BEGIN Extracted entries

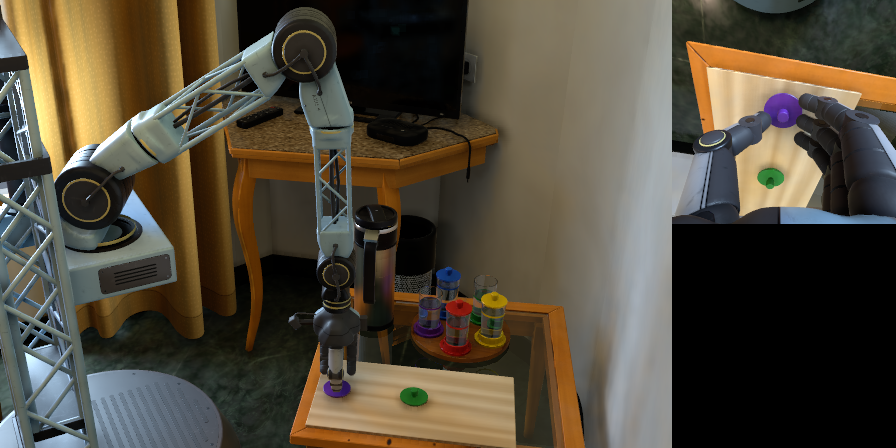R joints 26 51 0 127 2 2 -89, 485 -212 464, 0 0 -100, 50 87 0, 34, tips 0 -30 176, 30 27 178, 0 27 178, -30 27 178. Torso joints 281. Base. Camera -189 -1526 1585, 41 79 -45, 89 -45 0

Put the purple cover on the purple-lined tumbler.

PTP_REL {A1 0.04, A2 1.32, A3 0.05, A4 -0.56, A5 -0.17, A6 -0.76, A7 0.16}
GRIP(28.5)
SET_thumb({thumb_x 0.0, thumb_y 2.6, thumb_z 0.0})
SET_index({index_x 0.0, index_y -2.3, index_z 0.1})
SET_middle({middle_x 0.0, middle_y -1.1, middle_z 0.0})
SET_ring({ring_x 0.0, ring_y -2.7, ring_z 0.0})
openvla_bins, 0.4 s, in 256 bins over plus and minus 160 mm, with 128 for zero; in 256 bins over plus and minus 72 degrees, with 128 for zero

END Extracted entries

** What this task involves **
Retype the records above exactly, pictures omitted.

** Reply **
R joints 26 51 0 127 2 2 -89, 485 -212 464, 0 0 -100, 50 87 0, 34, tips 0 -30 176, 30 27 178, 0 27 178, -30 27 178. Torso joints 281. Base. Camera -189 -1526 1585, 41 79 -45, 89 -45 0

Put the purple cover on the purple-lined tumbler.

PTP_REL {A1 0.04, A2 1.32, A3 0.05, A4 -0.56, A5 -0.17, A6 -0.76, A7 0.16}
GRIP(28.5)
SET_thumb({thumb_x 0.0, thumb_y 2.6, thumb_z 0.0})
SET_index({index_x 0.0, index_y -2.3, index_z 0.1})
SET_middle({middle_x 0.0, middle_y -1.1, middle_z 0.0})
SET_ring({ring_x 0.0, ring_y -2.7, ring_z 0.0})
openvla_bins, 0.4 s, in 256 bins over plus and minus 160 mm, with 128 for zero; in 256 bins over plus and minus 72 degrees, with 128 for zero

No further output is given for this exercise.